L’Etat lui-même est parasité par une myriade de « machins », hautes autorités, hauts conseils et commissions diverses, qui vivent sur la bête et permettent de placer copains et obligés. Quant au parlement il n’a dans le régime de la Ve république qu’un rôle décoratif : l’assemblée sous la coupe de l’exécutif est une chambre d’enregistrement ; le sénat ne décide rien. Leurs effectifs respectifs sont pourtant supérieurs à ceux des leurs homologues américains.

Le secteur parapublic et associatif subventionné est un autre nid majeur de gâchis, qui permet de s’affranchir des règles du recrutement public et de la dépense publique. Les associations, en particulier, profitent de la multiplicité des guichets (les différentes administrations de l’Etat, collectivités locales, l’Europe…) pour empiler les subventions. On soulignera qu’un certain nombre de ces associations sont des officines militantes et des organes privilégiés de la propagande du Système : le secteur de la propagande dans les écoles et celui de l’encouragement de l’immigration sont particulièrement fournis.

Dans un tel contexte, la sphère publique est probablement le lieu d’une importante corruption. Selon l’ONG Transparency international, la France n’est que 23e dans la liste des pays les moins corrompus, moins bien classée que la quasi-totalité des autres pays occidentaux.

  • Une armée qui s’occupe de la défense des autres

Il apparaît que l’usage que font les autorités de l’armée française n’a pas grand rapport avec la défense nationale. L’armée est envoyée dans des opérations extérieures pour soi-disant lutter contre le terrorisme, alors que le terrorisme est bien présent sur notre propre sol. Elle est envoyée à l’étranger pour des opérations de maintien de la paix, alors qu’une situation de guerre civile s’est installée chez nous, que nos frontières sont des passoires et que de nombreuses enclaves étrangères de fait sont aujourd’hui solidement enracinés.

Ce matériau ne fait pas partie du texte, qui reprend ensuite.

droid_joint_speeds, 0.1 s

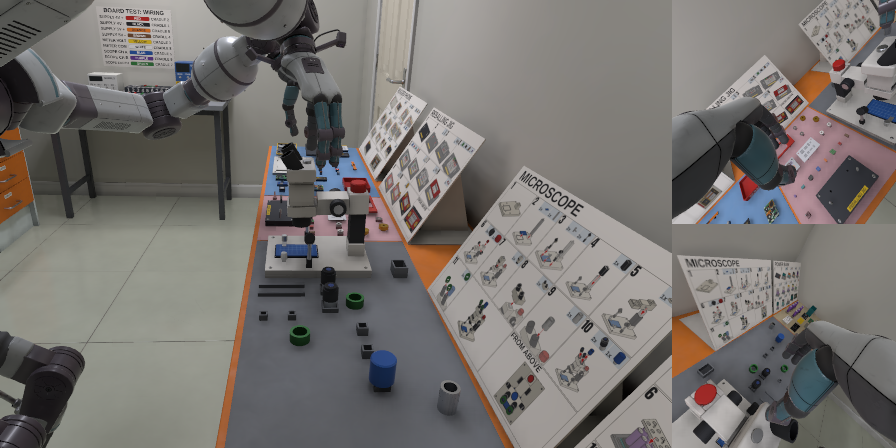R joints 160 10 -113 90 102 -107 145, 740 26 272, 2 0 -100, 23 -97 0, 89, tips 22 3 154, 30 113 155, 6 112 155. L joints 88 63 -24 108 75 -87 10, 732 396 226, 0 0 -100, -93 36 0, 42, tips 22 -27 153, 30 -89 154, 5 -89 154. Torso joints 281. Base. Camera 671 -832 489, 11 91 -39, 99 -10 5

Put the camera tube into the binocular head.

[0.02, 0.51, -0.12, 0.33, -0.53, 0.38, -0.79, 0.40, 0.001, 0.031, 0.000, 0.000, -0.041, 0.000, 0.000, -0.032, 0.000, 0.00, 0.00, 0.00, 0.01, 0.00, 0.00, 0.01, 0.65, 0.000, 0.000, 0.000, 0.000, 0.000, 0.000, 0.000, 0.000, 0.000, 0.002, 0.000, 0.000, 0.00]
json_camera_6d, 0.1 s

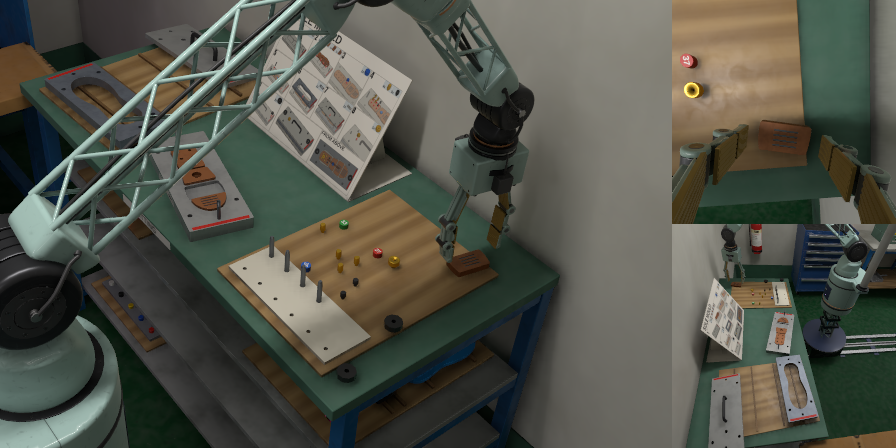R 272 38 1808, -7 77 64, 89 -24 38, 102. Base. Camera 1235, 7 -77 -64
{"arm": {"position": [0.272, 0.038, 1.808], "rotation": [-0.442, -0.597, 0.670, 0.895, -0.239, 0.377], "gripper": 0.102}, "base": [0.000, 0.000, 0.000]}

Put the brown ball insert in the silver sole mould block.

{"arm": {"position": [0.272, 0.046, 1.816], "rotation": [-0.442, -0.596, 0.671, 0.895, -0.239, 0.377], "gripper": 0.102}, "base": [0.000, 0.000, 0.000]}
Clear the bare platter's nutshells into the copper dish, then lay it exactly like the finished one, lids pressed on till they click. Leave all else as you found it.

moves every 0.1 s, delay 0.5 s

  • Des finances publiques depuis cinquante ans en mauvais état

Les comptes des administrations publiques (Etat, collectivités locales, sécurité sociale) enregistrent un déficit chaque année depuis 1975. De ce fait, la dette publique, qui constitue l’addition des déficits, est en augmentation continue. Alors qu’elle était de seulement 20 % du PIB en 1975, elle n’a cessé d’augmenter depuis, atteignant 100 % du PIB en 2018. La distribution de crédits publics, opérée par le gouvernement Macron pour absorber les décisions de confinement et de fermeture qu’il a cru devoir prendre contre le Covid, l’a même fait passer à près de 120 % du PIB. 

Les causes des déficits publics français devenus permanents sont doubles. La première est la politique de “traitement social” qui a été mise en place depuis des décennies pour limiter les effets sociaux du chômage et des délocalisations : création d’emplois publics surnuméraires, voies de garage du sous-emploi, assistanat. La deuxième cause de la dégradation des finances publiques est l’immigration, qui représente un coût de toute évidence majeur. Les immigrés étant pour la plupart dans une situation socialement moins favorable que les Français de souche, ce sont eux qui bénéficient de la plus grande part des dépenses publiques : logement social, accueil dans les services publics, prestations sociales de toutes natures.